А самым полезным оказалось то, что китайцы — не сделав ни одного осмысленного движения в данном направлении — получили в лице иезуитов в основном заслуживающую доверия, влиятельную группу западных пропагандистов. Приложив столько усилий, чтобы снискать расположение китайцев, иезуиты, такие как Риччи и Вербист, искали оправдания своей работе, которой посвятили всю жизнь, расписывая достоинства Китая в письмах, дневниках и книгах-отчетах, отсылаемых ими в Европу. Когда в сердце Европы XVII века католическая верхушка начала критиковать приспособленчество иезуитов к китайским ритуалам как неприемлемую ересь, иезуиты сочли себя обязанными сочинять еще более экстравагантные восхваления достижений Китая, желая создать в своих сочинениях образ блестящей цивилизации, чьи базовые добродетели могут оправдать их компромисс с языческим обществом.
В глазах Риччи Китай представлял собой благотворный пример порядка, единства и моральных норм для Европы, раздираемой на части постреформатским религиозным конфликтом. Его растения и плоды питательны и изобильны, флора богата и разнообразна, а управление «этой удивительной империей» направляется соображениями достоинства, чести, добродетели, учености, справедливости и умеренности. «Древнее царство Китая получило свое имя от всеобщей практики учтивости и вежливости, — восхищался он, — и это является одной из пяти базовых добродетелей, которая ценится превыше всех остальных». Даже китайское вино, отмечал Риччи, казалось, приготовлено разумно, не вызывая у пьющего похмелья.
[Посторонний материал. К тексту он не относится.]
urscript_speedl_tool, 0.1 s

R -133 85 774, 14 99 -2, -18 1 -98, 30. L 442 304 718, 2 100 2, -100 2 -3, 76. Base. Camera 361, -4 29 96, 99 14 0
Иезуитский культ Великой стены был всего лишь наиболее очевидным парадоксом в их решении служить пропагандистами Китая на Западе и лучше всего иллюстрирует то, до какой степени потребность в защите вложенного ими в Китае притупила их критический дар: они, в сущности, боготворили сооружение, явно предназначенное для того, чтобы не допускать в страну им подобных. На протяжении XVI–XVII веков под пристальным взглядом иезуитов пограничные оборонительные сооружения Китая из простой «стены» сообщений ранних путешественников преобразились в «огромную стену» (1616 год), «знаменитую стену» (1681 год), в «ту поразительную стену» (1683 год), в «эту Великую стену» (1693 год) и, наконец, в «ВЕЛИКУЮ СТЕНУ» (1738 год). В конце семнадцатого столетия прославленная, скрупулезная эрудиция ордена — в том, что касается стены, — была отложена в сторону в интересах пропаганды: не обращая внимания на явные географические расхождения между описанием начерно построенной «длинной стены» династии Цинь в «Исторических записках» Сыма Цяня и реально существовавшей минской, из кирпича и камня, стеной возле Пекина, наблюдатели-иезуиты объединили их и провозгласили: единая Великая стена «почти целиком построена из кирпича… более тысячи восьмисот лет назад» и чудесным образом «хорошо сохранилась» для своего возраста.